Description of problem: My system hangs when powering off. Log messages are roughly as follows: Sending SIGTERM Sending SIGKILL Unmounting file systems /sys/kernel/config /sys/kernel/debug /dev/mqueue (more mounts follow) Disabling swaps Disabling loop devices Deataching DM devices one left Cannot finalize, trying to kill Deataching DM devices one left Cannot finalize, giving up Successfully changed into root pivot Umounted /oldroot/proc Umounted /oldroot/dev/pts Umounted /oldroot/run (more mounts here) Umounted /oldroot/sys And then hangs Version-Release number of selected component (if applicable): kernel-3.4.2-4.fc17.x86_64 How reproducible: Always Additional info: The system does reboot cleanly with kernels kernel-3.3.7-1.fc17.x86_64 and before The system does not reboot with kernel-3.4.2 and kernel-3.4.0 My system has Intel BIOS Raid. It suffered bug #752593 (shutdown does not complete with Intel BIOS RAID) May this bug be the same under disguise?
Exactly the same problem here with an IMSM Raid 10 array.

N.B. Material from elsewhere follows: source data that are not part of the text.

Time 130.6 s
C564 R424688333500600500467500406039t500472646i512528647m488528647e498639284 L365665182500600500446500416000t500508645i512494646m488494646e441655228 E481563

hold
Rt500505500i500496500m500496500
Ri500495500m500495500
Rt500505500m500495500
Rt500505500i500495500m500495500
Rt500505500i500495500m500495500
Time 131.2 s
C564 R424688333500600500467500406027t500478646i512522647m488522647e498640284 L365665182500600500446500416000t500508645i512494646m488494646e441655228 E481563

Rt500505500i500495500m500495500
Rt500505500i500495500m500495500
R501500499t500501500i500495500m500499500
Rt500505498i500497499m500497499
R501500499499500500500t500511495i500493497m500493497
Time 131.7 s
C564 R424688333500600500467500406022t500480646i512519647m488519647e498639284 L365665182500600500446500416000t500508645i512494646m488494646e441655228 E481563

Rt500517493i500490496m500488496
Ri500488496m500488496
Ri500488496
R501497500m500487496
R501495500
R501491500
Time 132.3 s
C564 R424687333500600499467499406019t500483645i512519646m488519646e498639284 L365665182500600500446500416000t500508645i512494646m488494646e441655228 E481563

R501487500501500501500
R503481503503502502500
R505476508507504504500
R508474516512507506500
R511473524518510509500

kernel-3.4.3-1.fc17.x86_64 does not work either
Kernel 3.4.4-3.fc17.x86_64 does not work
Confirm same issue as Mr. Pascual. Kernel 3.4.4-3.fc17.x86_64 System also is Intel BIOS Raid.

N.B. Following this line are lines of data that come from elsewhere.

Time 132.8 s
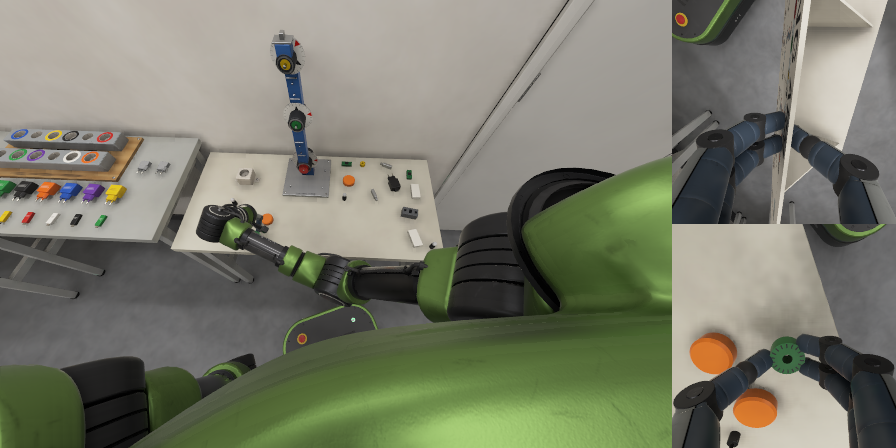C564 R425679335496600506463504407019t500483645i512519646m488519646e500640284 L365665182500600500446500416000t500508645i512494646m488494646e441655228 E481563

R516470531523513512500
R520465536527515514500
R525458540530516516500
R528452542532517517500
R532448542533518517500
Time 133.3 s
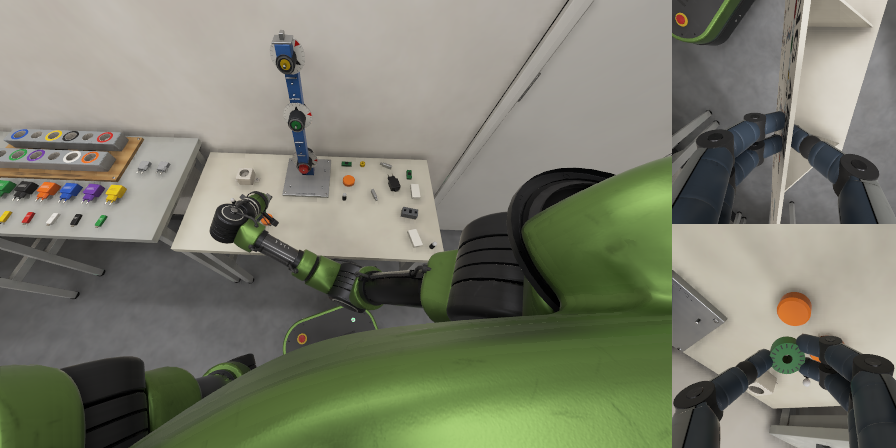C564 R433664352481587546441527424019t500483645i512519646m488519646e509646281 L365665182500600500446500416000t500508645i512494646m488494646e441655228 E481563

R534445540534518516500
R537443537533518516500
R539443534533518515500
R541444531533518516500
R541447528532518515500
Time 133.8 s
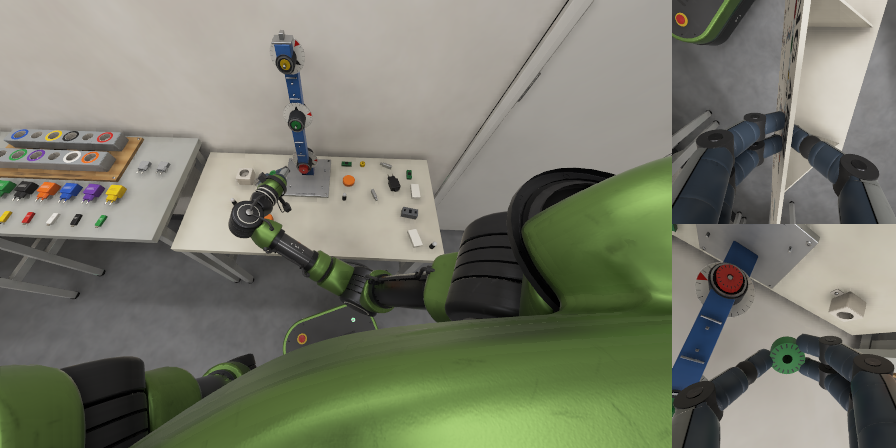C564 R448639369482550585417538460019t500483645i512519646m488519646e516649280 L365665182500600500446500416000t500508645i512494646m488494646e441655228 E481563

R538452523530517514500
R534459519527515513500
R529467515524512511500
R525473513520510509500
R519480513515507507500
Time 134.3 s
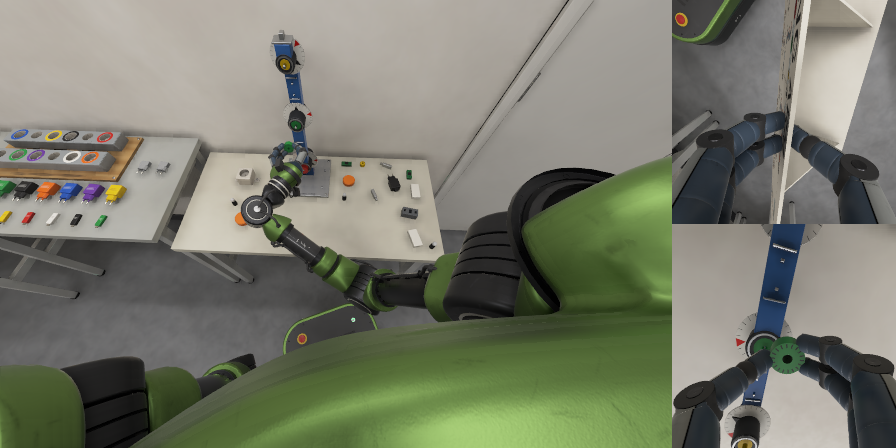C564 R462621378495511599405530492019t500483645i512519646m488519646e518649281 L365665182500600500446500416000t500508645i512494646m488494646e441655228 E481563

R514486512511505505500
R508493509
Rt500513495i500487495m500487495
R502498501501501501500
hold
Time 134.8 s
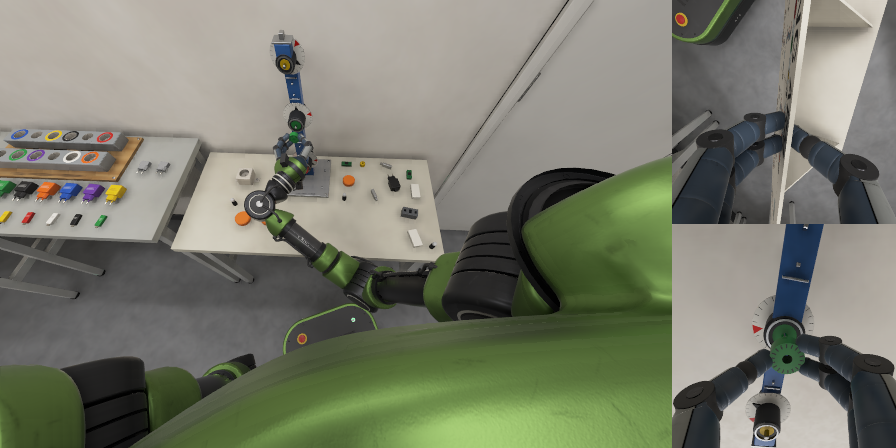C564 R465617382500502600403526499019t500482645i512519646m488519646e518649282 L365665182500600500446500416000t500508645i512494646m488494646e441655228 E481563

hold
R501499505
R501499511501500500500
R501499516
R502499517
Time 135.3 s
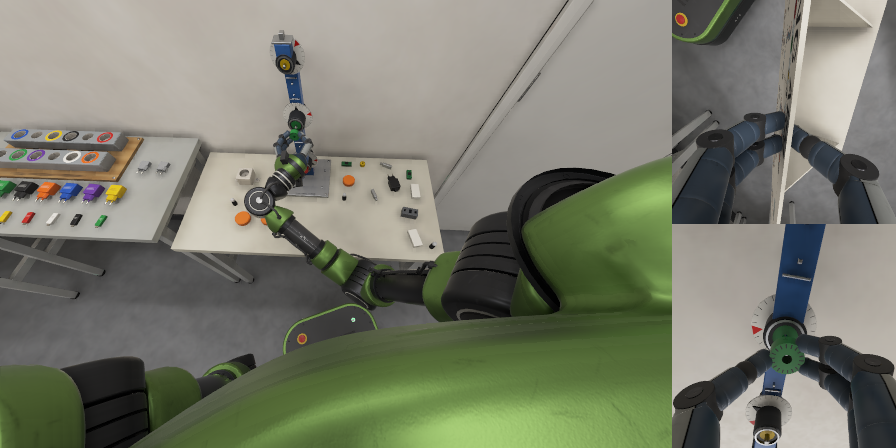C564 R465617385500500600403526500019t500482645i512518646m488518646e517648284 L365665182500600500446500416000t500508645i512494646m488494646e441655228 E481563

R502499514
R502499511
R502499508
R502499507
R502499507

I can also confirm the issue using Intel BIOS raid 10
Confirming issue with 3.4.6-2.fc17.x86_64 and Intel BIOS raid 1
I have exactly the same problem, using Intel BIOS raid and kernel 3.4.7-1.fc16.i686.PAE. Like Sergio Pascual (comment 0), I have wondered if this might be a disguised return of bug 752593, which I also experienced.
(In reply to comment #0) > Description of problem: ... > May this bug be the same under disguise? This issue happens in F17 with kernel 3.5.2-1.fc17.x86_64. My system has ICH10R-chip on motherboard and there is RAID1 volume configured. # mdadm -D /dev/md127 /dev/md127: Version : imsm Raid Level : container Total Devices : 2 Working Devices : 2 Member Arrays : /dev/md/Mirror0 I typically shut down the system with Alt-SysRq-o, since it is well stuck there. A fix would be appreciated.

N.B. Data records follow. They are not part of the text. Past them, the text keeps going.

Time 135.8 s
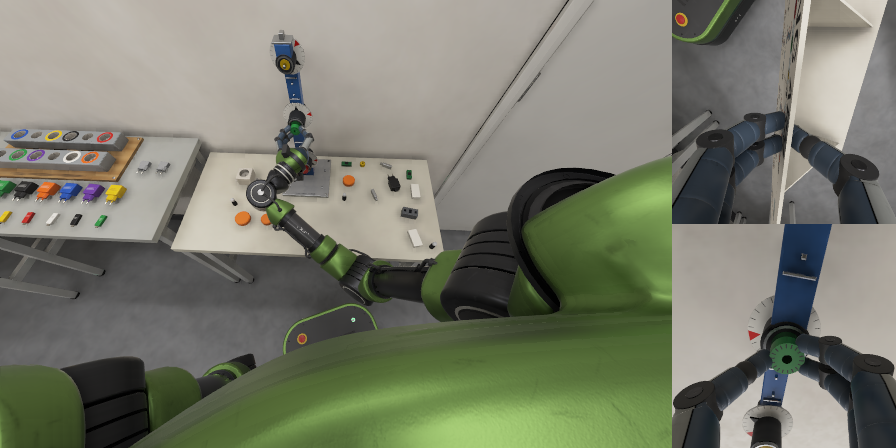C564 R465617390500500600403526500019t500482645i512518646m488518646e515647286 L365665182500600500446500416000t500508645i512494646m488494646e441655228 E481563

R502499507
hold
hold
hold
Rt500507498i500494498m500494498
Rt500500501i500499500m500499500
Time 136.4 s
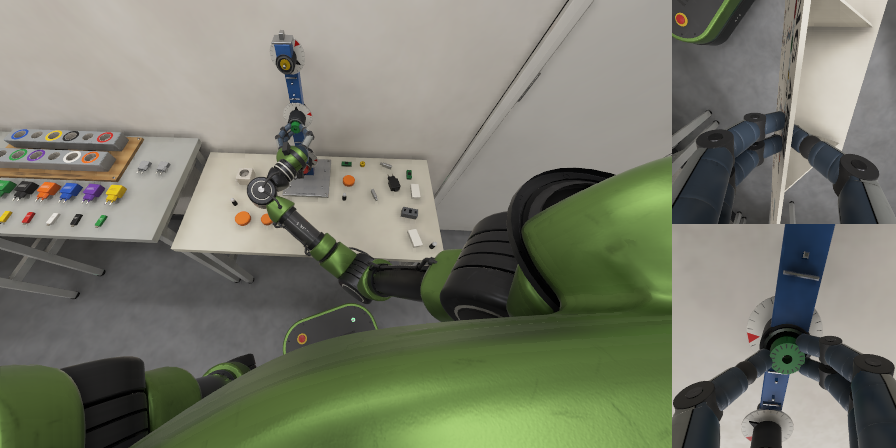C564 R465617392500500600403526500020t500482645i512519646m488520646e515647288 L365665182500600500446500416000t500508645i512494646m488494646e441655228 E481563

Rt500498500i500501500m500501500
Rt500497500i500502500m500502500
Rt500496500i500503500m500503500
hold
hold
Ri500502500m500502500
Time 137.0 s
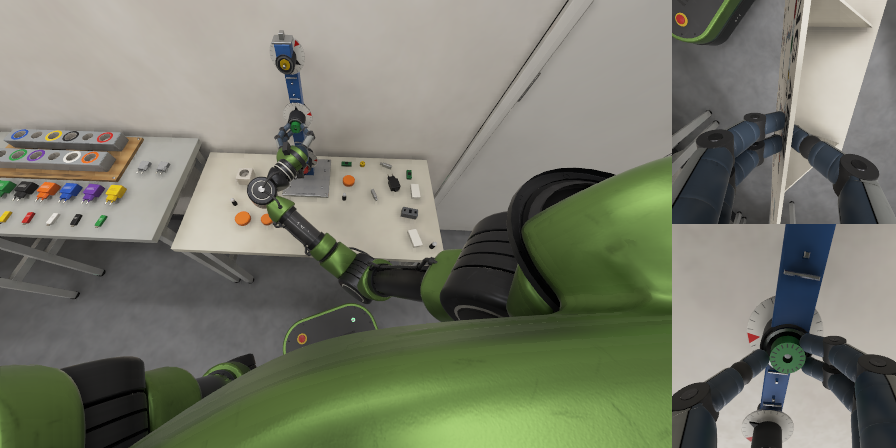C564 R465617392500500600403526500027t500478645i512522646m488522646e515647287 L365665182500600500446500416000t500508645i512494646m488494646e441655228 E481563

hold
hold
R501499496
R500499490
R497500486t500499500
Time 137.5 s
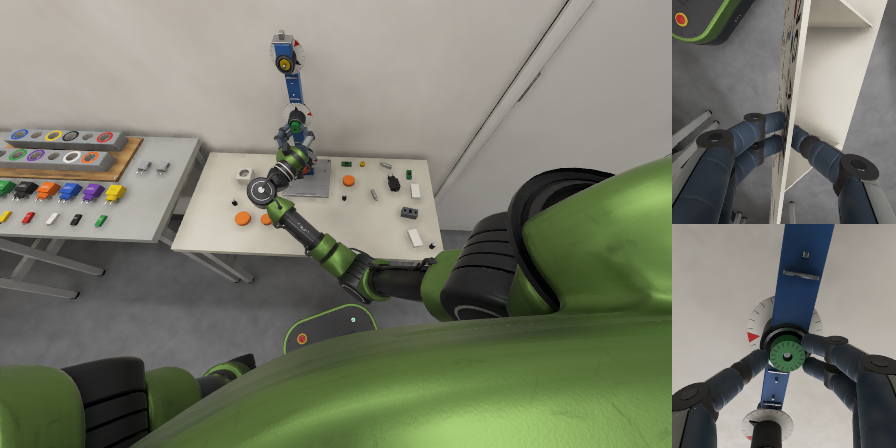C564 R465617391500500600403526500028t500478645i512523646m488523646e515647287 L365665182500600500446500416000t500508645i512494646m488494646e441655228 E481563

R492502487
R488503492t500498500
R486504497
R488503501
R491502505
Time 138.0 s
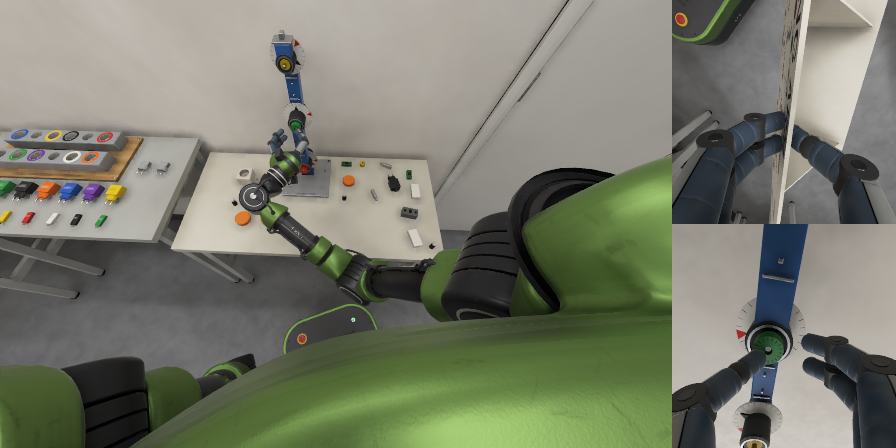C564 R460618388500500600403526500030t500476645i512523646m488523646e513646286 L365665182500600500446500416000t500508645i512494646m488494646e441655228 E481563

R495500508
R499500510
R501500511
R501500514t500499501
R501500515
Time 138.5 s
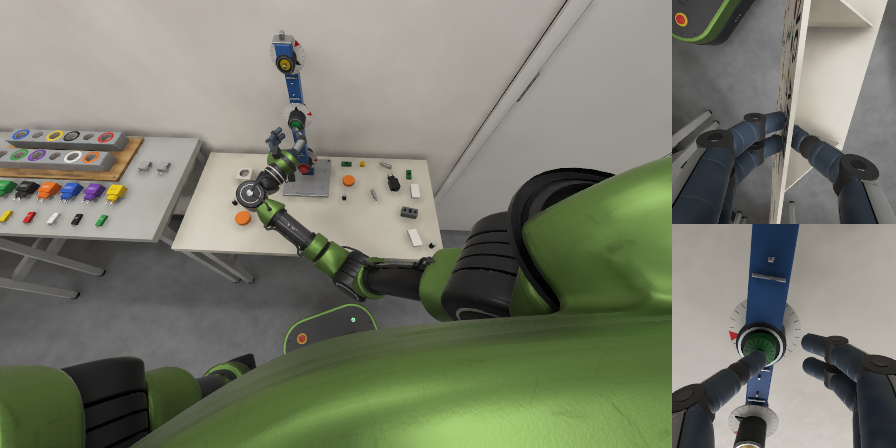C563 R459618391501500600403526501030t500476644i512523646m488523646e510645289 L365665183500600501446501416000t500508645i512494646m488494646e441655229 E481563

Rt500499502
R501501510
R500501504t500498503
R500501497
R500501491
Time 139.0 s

Raising severity to High, perhaps we can get some attention from kernel maintainers
What mdadm version is installed on the systems where the reboots are failing? When did the problem occur? IMSM RAID has a close tie between kernel _and_ mdadm. Jes
I have mdadm-3.2.5-4.fc17.x86_64. This started happening with kernels >= 3.4, just a few kernel updates after Fedora 17 was released. I didn't recall the version of mdadm I had when it worked
Hmmm, it really shouldn't be this, but did you update via yum or manually? If so, did you remember to run 'dracut -f' afterwards? Is the IMSM array your root device? Any chance you can try and downgrade the kernels to a < 3.4 F17 one and see if it still shows the problem? Cheers, Jes
I update via yum and the ISM is my root device. I have installed kernel-3.3.4-5.fc17.x86_64, in the next comment I'll tell you if it worked or not.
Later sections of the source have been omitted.